Dáil debates

Thursday, 15 December 2022

Income Eligibility for Social Housing Supports: Statements

 

4:19 pm

Photo of Aengus Ó SnodaighAengus Ó Snodaigh (Dublin South Central, Sinn Fein) | Oireachtas source

It is €50,000. We are still not reaching that minimal figure. The Deputy's argument is right but there is also another argument. A colleague of Deputy O'Donnell in government, Deputy Ó Cuív, said there should not be a threshold and that people should be allowed to be on the social housing list if they want to be on it.

Those who want to be on it would be on it, and those who want to be on the affordable housing list would be on the same list but they would be able to afford to purchase the property if that was their wish. There would be differential rent. There is a way of dealing with this, but we have made a basket case of it in this country. I refer to those who are lucky enough to have a job, such as a general operative in a council. If he or she is married and both of them are working, they are off the list. That is absolute madness. That is because the threshold imposed never grew. If it was right in the first place, it would have been indexed linked. One of the problems with the thresholds of the HAP scheme, and rental allowance before that, is that it was chasing the figures that were being set by the industry and chasing a reduced number of properties.

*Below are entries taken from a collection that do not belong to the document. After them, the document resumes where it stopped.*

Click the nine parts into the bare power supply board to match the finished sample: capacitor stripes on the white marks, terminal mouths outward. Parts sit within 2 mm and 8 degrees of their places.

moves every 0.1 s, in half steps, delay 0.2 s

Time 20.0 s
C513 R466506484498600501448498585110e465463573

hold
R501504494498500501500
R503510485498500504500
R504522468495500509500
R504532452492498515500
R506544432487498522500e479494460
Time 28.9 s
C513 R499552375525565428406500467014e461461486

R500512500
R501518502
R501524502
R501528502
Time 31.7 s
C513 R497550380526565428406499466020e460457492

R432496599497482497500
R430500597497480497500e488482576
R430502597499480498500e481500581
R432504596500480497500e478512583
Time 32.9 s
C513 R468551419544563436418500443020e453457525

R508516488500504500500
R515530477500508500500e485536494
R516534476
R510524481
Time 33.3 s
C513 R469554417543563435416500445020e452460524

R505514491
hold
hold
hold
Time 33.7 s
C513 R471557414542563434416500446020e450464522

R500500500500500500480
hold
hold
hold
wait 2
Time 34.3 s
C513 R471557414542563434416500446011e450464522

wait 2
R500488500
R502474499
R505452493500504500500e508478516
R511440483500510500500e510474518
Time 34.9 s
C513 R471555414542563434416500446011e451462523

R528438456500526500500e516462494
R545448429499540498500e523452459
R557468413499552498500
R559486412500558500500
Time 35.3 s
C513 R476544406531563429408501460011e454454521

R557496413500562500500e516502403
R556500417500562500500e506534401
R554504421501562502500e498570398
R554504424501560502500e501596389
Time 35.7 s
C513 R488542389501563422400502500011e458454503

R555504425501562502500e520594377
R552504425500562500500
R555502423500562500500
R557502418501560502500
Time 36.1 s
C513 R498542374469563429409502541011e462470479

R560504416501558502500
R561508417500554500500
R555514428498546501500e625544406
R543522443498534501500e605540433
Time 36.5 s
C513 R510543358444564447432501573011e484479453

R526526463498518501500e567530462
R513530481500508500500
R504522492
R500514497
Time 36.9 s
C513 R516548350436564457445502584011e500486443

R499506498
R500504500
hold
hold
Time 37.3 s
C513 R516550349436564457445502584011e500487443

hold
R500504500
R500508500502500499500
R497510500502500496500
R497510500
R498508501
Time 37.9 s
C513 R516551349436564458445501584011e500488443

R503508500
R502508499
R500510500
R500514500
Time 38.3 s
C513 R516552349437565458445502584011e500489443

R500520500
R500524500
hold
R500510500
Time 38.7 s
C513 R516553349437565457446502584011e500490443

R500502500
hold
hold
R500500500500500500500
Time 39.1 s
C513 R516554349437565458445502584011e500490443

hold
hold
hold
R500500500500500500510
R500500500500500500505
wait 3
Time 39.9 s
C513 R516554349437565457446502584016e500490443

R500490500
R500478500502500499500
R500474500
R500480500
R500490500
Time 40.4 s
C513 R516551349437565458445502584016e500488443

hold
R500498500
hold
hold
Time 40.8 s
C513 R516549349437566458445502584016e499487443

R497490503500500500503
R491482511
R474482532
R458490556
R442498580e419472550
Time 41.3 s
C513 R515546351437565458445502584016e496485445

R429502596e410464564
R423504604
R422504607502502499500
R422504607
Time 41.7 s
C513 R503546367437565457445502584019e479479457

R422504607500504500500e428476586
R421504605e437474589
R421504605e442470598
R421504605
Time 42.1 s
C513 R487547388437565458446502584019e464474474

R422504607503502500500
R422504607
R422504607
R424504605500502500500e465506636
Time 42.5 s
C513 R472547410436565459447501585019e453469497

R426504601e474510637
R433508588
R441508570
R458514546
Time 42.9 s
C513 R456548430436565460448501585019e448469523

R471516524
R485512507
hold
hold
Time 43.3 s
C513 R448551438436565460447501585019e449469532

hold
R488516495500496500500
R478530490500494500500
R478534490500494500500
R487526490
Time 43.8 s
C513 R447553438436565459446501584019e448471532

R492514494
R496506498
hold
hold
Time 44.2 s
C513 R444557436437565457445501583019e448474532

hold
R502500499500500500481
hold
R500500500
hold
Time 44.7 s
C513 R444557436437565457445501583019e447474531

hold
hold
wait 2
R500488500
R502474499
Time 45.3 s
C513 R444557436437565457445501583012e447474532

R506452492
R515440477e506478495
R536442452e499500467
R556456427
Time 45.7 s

The Minister was correct when he said we need more houses. Everyone in the Chamber agrees with that but we need them now. We need them built quickly. We also need to stop institutions competing against young couples who have an income. In part of the constituency that I and Deputy Joan Collins represent, there are old Dublin City Council properties. They are concrete houses that are not going to fall down but they are not plush houses and do not have huge amounts of land. They are selling for €400,000. The people who grew up in those estates and were born in those houses cannot afford them. They are being forced outside the city and, once again, as happened during the Celtic tiger years, they are being forced out of their own areas where they grew up and went to school. There is no possibility of them affording or renting them. The cost to rent a house in Ballyfermot on Decies Road, a road on which I lived not long ago, is €2,500. It is absolute madness for any society to allow that amount of rent to be demanded for a house. A house next door is being sold for nearly €300,000, which is again absolute madness. We have to get to grips with this.

More houses must be built but we also have to be realistic that the threshold for social housing is too low. Deputy Ó Cuív and others made the point that if we want a social mix in our communities, we are not going to get it if we force working people out of those communities. Youth workers living in Ballyfermot will not be on the social housing list nor will they be able to afford a house there because their wages are not high enough. That is why an open-ended list would work, as it works in other countries. We still have not got to the stage where the leases for properties are 20, 30 or 40 years long, as they are on the Continent. We should start approaching that and imposing rent limits, as well as rents that are fixed over a period of time. We are way behind where we should be. While the action being taken on income thresholds in Dublin, which come into effect in January, are welcome, it is a small step. It is not going to make a huge bit of difference to a lot of people who have been forced off the list, have lost their time on record and, reluctantly, have to start the process all over again.

I thank everybody for their help during the year. Bíodh Nollaig Shona agus séasúr maith agaibh ar fad, agus bíodh sos ag an bhfoireann agus ag na Comhaltaí.